And today’s no exception. I’ve had a bunch of weird thoughts a-tumblin’ around in my head lately, so I decided to get them onto paper (computer) and out of me noggin.

Lucky you! So now it’s an official trilogy, separated by many, many, many months. (For reference, check out the first and second posts.) (If you dare! Maniacal laugh…maniacal laugh.)

Ooh, look! A bird!

1. I wish Shahs of Sunset was still on.

2. I think if I were single with no kids, I’d be in a lot better shape. ‘Cuz I really don’t care about food, and could be happy eating ground turkey with black beans pretty much every meal. It’s these darn Cheeze-Its and Tostitos and Easter candy that are to blame. (And for those of you who knew me before husband and children and would beg to differ, all I have to say is put a sock in it.)

3. Sometimes as I’m driving around, I’ll see a particular place and think, “If I were homeless, that’s be a good place to camp out.”

4. Diet Coke is not the same as the European Coca-Cola Light and I miss it.

5. Actually, what I really miss is Pepsi Light that had the light lemon taste to it.

6. I’m really into navy and white this spring, with turquoise accents.

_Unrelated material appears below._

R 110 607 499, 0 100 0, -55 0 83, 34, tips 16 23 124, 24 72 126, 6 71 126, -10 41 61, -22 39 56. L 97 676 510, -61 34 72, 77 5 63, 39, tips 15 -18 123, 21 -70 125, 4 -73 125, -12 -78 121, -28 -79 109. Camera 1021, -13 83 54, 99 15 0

7.  Back in the 90s, everyone took pictures doing what we called the “sorority squat.” Every girl would semi-squat down and put their hands on their knees. Every single college picture I have is this way, and a lot post-college too. Five girls, in a row, all squatting for no reason. Lots of sky in our pictures. I’ve noticed the new posing trend is the Paris-Hilton-hand-on-hip-shoulder-back pose. It’s much more flattering. I could have benefitted from this back in college. Where was Paris when I was in college? Oh that’s right. Fifth grade.

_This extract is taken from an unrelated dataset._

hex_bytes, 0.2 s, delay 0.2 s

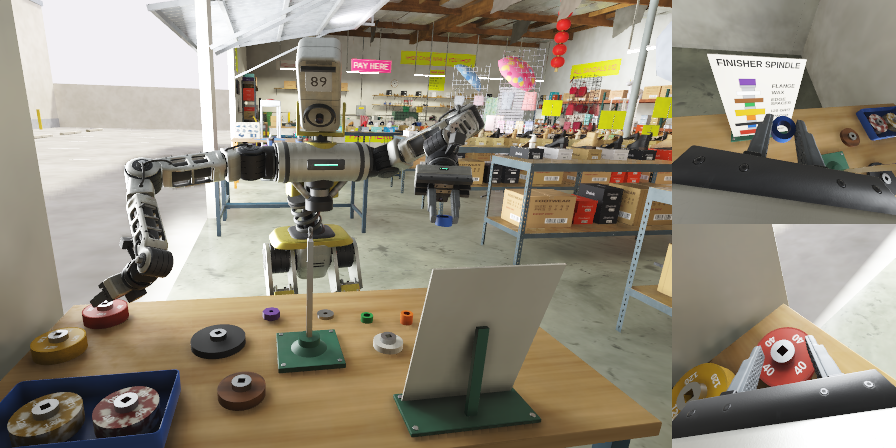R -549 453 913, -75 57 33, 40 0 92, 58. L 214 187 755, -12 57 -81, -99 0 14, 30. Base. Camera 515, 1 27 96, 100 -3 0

8. I’d like to have a dinner party with Will Arnett and Christina Applegate. But they couldn’t be themselves, they’d have to act as their characters on Up All Night. I’d have to make a crock-pot meal, ‘cuz that’s all I’m really good at making. And I couldn’t guarantee many side dishes. I’d actually probably ask them to bring dessert. But after dinner we’d dance to the Beastie Boys. No sleep ’til Brooklyn, baby.

9. I’d like an 8 x 10 of Will Farrell’s face on my desk, so I could laugh on demand.

10. My daughter has started taking after me in the randomocity department.

This makes me happy on so many levels. And it’s one of my favorite words, too, honey. Mine too.

11. At a little boutique the other day, I was admiring a shirt and feeling a little proud of myself and the teeny-tiny-not-really-noticable changes this plan I’m on has made. When suddenly, out of nowhere, a petite little thing came over with her boyfriend. She pointed out a shirt, oohing and ahhhing over how adorable it was. Then she said, “Oh shoot, it only comes in a small, and they don’t have anything smaller.” I had an Ally McBeal moment where I imagined force-feeding her lasagna, garlic bread and cake. Because really, my actual skeleton would never be able to wear smaller than a small. I’d be six feet under for years before a small would be remotely close to comfortable. So I’ll take self-esteem for $800, Alex. And a pizza.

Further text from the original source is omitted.